Cambridge recently reported the first study using quantitative image analysis of cellular heterogeneity in breast tumours to complement genomic profiling. In order to reliably identify multi-parametric imaging signatures, which can be associated with clearly characterised genetic and micro-environmental subtypes, we must address significant technical problems associated with the accuracy and precision of calculated imaging parameters in individual pixels and the selection of heterogeneity analysis metrics.
Many image-derived biomarkers show highly variable accuracy and precision in areas with different proportional tissue constituents, signal-to-noise ratios and/or significant motion. Many imaging studies employ summary statistics for large regions of interest (ROI) to minimise the contribution from individual voxels in which estimates of individual biomarkers may be highly inaccurate.
Manchester has developed heterogeneity metrics that clearly outperform conventional summary metrics in a number of areas involving diagnosis, tumour grading and treatment response. Current work now focuses on developing magnetic resonance (MR) imaging heterogeneity metrics in preclinical models.
We will develop this theme by addressing major challenges restricting robust techniques for the quantification of tumour heterogeneity, focussing on both development of robust imaging approaches and thorough biological qualification. We intend to develop the potential of imaging-based heterogeneity measures using both MR and positron emission tomography (PET).
In order to improve the quality of reconstructed PET images, we will develop and evaluate advanced spatiotemporal models to describe radiotracer distribution that are specifically designed for application in oncology. The particular challenges associated with this are the estimation of an input function and the effects of hypoxia and diffusion on tracer distribution.
We will develop, validate and qualify statistically robust techniques for identifying tissue subtypes across individuals using multimodality data, and qualify these tissue signatures using immunohistochemical and genetic analyses. Initial studies to statistically combine data will focus on existing brain data sets with anatomical, diffusion weighted and dynamic contrast MR. The approach will then be extended to encompass PET data, evaluated in tissues affected by physiological motion. Neuro-oncological MR data will enable us to validate and test our methods.

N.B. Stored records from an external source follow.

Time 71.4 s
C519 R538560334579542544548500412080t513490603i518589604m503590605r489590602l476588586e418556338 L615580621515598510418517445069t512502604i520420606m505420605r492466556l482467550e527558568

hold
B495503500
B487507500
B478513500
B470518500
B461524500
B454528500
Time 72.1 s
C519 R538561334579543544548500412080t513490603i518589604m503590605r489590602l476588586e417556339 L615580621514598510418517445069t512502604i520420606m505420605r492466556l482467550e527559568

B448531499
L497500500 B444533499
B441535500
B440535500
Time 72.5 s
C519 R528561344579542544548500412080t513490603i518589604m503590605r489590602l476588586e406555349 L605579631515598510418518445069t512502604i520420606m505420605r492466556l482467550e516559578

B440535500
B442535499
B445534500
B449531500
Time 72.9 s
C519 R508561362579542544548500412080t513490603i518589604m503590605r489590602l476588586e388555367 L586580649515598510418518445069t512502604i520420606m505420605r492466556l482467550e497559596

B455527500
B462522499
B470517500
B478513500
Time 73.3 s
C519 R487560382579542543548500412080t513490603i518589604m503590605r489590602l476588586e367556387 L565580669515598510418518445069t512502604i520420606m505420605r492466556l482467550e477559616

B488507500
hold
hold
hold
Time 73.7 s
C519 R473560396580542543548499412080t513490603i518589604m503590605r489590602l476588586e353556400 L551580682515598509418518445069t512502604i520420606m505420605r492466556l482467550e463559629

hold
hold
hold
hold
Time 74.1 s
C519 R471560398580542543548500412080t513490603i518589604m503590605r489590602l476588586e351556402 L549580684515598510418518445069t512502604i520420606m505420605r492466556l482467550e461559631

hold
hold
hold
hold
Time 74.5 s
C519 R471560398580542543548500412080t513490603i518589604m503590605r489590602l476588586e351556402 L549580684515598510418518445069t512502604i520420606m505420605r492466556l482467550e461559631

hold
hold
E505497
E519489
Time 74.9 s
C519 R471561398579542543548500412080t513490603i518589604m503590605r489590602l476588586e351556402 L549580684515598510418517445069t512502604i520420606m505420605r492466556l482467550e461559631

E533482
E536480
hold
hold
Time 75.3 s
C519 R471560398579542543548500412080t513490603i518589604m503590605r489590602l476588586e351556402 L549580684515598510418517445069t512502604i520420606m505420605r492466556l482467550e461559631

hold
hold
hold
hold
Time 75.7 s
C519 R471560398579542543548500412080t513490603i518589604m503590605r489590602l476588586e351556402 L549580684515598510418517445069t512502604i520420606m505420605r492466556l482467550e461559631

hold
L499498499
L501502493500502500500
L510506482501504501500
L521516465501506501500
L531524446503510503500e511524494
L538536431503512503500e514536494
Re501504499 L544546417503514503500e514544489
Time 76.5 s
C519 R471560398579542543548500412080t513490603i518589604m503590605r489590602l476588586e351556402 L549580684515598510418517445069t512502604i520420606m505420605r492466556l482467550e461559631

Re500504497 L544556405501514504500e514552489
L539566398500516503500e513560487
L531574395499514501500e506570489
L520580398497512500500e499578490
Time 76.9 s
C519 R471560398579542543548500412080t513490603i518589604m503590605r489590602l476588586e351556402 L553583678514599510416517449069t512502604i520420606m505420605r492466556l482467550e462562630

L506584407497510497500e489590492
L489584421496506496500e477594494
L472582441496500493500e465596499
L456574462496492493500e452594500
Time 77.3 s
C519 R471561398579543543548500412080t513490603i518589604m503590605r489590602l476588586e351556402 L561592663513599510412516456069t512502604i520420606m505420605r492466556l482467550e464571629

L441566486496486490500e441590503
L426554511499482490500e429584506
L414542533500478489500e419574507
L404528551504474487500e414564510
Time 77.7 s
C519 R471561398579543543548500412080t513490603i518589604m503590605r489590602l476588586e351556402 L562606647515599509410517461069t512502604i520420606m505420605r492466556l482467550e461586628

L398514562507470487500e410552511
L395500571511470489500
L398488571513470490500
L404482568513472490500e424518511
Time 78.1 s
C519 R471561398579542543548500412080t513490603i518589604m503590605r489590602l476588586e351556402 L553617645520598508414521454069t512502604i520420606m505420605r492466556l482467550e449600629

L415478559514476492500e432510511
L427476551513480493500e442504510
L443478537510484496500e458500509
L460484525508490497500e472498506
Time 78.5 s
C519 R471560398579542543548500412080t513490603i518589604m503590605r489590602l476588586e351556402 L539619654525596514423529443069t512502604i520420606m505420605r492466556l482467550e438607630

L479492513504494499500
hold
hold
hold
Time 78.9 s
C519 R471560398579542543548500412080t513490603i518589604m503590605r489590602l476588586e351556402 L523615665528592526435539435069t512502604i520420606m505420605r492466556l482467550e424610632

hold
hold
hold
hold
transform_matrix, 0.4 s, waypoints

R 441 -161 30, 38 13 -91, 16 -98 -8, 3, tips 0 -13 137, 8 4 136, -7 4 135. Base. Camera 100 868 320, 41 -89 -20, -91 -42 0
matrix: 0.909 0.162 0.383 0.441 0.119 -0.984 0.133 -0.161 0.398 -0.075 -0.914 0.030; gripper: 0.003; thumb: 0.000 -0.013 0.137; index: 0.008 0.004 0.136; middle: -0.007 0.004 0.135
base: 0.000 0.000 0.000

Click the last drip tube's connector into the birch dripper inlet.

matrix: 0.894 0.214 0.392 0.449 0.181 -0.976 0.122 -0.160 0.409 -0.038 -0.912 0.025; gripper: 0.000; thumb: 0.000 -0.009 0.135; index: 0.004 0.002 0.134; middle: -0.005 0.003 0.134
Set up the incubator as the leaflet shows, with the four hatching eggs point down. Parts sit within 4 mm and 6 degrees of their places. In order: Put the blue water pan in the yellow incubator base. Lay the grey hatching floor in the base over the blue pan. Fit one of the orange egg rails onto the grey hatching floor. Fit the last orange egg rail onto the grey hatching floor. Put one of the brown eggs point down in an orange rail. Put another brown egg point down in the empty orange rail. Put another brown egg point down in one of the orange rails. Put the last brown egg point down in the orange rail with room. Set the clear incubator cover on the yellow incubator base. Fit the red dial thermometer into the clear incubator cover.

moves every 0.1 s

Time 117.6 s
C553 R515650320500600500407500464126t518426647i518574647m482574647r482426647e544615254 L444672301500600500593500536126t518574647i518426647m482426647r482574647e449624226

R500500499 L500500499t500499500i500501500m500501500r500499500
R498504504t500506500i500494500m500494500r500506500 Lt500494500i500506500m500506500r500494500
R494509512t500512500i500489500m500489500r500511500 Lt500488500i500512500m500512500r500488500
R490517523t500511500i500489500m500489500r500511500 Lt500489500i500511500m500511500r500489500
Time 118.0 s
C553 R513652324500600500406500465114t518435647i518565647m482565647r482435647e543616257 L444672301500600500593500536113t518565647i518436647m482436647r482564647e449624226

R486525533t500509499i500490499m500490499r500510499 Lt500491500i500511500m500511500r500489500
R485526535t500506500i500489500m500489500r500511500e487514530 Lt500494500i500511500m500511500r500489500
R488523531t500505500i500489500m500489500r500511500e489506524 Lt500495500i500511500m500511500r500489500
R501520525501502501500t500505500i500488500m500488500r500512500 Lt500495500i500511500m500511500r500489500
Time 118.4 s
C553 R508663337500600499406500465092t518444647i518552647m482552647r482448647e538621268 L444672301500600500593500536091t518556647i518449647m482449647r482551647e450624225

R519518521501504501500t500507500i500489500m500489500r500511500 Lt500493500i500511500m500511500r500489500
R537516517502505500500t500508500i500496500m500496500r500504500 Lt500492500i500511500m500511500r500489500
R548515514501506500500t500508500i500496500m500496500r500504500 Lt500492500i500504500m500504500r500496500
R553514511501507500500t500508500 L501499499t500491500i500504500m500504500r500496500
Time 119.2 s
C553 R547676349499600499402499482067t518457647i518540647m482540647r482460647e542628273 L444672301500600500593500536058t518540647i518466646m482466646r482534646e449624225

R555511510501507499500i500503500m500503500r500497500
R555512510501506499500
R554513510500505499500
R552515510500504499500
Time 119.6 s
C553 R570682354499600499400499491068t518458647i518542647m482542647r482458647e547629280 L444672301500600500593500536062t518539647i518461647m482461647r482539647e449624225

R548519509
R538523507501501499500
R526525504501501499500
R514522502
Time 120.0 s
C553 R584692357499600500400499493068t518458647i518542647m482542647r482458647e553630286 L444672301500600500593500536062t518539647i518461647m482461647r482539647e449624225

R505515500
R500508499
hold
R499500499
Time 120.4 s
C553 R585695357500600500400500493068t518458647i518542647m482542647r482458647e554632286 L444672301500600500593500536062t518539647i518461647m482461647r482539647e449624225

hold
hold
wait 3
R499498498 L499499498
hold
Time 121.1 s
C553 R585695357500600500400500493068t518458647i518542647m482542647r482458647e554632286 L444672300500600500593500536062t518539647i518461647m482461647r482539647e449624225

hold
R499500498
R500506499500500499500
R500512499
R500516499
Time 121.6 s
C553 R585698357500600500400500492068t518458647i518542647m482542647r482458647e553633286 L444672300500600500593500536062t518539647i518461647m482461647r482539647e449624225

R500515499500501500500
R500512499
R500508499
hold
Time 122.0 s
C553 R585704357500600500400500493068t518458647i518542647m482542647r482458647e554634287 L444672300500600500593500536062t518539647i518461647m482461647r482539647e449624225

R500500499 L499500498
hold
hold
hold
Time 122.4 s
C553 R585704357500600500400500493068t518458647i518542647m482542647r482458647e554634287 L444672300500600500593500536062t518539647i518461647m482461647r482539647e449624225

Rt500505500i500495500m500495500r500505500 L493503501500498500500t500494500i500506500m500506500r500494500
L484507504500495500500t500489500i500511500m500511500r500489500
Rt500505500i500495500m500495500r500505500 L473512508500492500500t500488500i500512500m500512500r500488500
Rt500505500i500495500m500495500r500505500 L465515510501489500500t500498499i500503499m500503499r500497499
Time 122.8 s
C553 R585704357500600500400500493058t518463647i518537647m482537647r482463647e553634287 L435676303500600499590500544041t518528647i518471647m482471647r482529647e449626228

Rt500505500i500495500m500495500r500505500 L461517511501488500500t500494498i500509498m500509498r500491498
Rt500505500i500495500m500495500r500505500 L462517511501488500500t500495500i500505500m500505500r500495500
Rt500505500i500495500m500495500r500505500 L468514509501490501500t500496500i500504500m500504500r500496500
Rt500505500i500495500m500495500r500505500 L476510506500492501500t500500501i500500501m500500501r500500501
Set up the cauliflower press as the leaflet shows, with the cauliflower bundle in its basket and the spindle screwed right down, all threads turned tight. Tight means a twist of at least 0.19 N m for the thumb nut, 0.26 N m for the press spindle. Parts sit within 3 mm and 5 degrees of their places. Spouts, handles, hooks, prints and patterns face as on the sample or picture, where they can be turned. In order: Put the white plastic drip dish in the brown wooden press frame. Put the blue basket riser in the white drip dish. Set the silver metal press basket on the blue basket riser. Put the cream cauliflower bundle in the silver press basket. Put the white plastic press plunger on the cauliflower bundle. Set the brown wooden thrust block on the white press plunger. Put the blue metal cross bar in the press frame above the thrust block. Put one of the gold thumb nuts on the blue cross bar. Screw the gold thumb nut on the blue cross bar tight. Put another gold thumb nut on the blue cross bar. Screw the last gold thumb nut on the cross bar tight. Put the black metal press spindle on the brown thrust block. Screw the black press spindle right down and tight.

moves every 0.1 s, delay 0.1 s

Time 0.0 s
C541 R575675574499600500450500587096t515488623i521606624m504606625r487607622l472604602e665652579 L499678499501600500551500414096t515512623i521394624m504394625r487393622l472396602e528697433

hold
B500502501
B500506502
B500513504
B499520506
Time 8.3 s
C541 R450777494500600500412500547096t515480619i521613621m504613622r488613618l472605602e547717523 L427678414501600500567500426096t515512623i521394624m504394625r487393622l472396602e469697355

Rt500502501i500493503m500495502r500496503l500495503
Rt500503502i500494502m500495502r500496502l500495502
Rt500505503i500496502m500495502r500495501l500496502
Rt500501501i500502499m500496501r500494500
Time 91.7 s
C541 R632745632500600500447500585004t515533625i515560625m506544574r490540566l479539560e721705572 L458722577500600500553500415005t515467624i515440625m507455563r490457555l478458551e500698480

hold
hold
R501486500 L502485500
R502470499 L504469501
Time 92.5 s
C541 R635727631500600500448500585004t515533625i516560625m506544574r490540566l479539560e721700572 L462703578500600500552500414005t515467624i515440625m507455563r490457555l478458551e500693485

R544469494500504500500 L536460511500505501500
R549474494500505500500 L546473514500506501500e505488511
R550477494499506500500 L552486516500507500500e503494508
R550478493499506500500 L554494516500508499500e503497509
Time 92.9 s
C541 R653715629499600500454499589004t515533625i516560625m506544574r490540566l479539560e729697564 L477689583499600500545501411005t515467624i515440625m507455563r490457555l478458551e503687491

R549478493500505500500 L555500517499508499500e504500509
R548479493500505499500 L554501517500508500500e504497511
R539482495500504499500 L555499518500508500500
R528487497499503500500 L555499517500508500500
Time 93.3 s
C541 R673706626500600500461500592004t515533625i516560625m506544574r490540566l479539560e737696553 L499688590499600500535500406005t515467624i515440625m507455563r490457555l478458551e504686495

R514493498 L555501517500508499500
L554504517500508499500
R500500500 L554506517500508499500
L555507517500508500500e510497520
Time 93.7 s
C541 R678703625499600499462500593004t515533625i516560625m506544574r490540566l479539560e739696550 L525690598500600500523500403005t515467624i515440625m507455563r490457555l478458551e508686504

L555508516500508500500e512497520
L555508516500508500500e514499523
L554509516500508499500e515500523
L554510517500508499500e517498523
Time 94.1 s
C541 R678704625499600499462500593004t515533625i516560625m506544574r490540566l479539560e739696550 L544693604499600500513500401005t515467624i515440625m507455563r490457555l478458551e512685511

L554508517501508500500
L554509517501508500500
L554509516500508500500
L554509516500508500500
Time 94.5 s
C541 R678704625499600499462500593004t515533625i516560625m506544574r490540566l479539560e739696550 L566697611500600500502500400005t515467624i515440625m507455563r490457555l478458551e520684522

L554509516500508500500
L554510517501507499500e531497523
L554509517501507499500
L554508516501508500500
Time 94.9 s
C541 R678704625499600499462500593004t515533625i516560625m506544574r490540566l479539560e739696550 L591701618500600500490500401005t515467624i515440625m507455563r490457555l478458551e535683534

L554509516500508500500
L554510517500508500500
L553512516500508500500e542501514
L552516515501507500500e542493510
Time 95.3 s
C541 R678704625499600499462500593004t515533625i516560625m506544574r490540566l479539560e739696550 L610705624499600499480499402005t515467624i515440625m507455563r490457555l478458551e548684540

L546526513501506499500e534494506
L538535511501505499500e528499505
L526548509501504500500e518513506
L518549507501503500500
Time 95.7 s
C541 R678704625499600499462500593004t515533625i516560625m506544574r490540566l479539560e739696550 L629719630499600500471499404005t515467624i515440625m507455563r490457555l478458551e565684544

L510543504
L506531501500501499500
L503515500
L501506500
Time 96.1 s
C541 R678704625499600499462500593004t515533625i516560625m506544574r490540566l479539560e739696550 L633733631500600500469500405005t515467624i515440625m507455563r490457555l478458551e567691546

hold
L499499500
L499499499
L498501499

We will integrate serial clinical imaging and biopsies (including liquid biopsies) with the aim of detecting and unravelling response/resistance induced changes to both novel agents and repurposed drugs. Immunohistochemical and genetic analysis - whole genome sequencing, whole exome sequencing and RNA sequencing - of biopsies will be used to qualify imaging biomarker based classifications. This will allow development of optimised and reduced clinical imaging protocols. The multi-dimensional data (genomic, automated microscopy-image analysis and radiological images) will be integrated by developing a robust integrated database and analysis pipeline with proper visualisation tools to give a systems view of cancer at diagnosis and as it evolves in response to treatment.
Heterogeneity in drug delivery represents an important mechanism of treatment resistance. We will focus initially on preclinical and clinical studies in the brain to establish analytical and imaging approaches to allow investigation of drug delivery and the interactions with radiotherapy and molecularly targeted agents. Depending on results, we anticipate the development of clinical studies in primary lung and cerebral metastatic disease.
A study in breast cancer will use clips placed during surgery to correlate 3D imaging data – including MR and PET - with histological maps of hypoxia, angiogenesis and proliferation. The use of different multiple signals should allow a closer approximation to the “ground truth” of the current biological status in different regions of a tumour.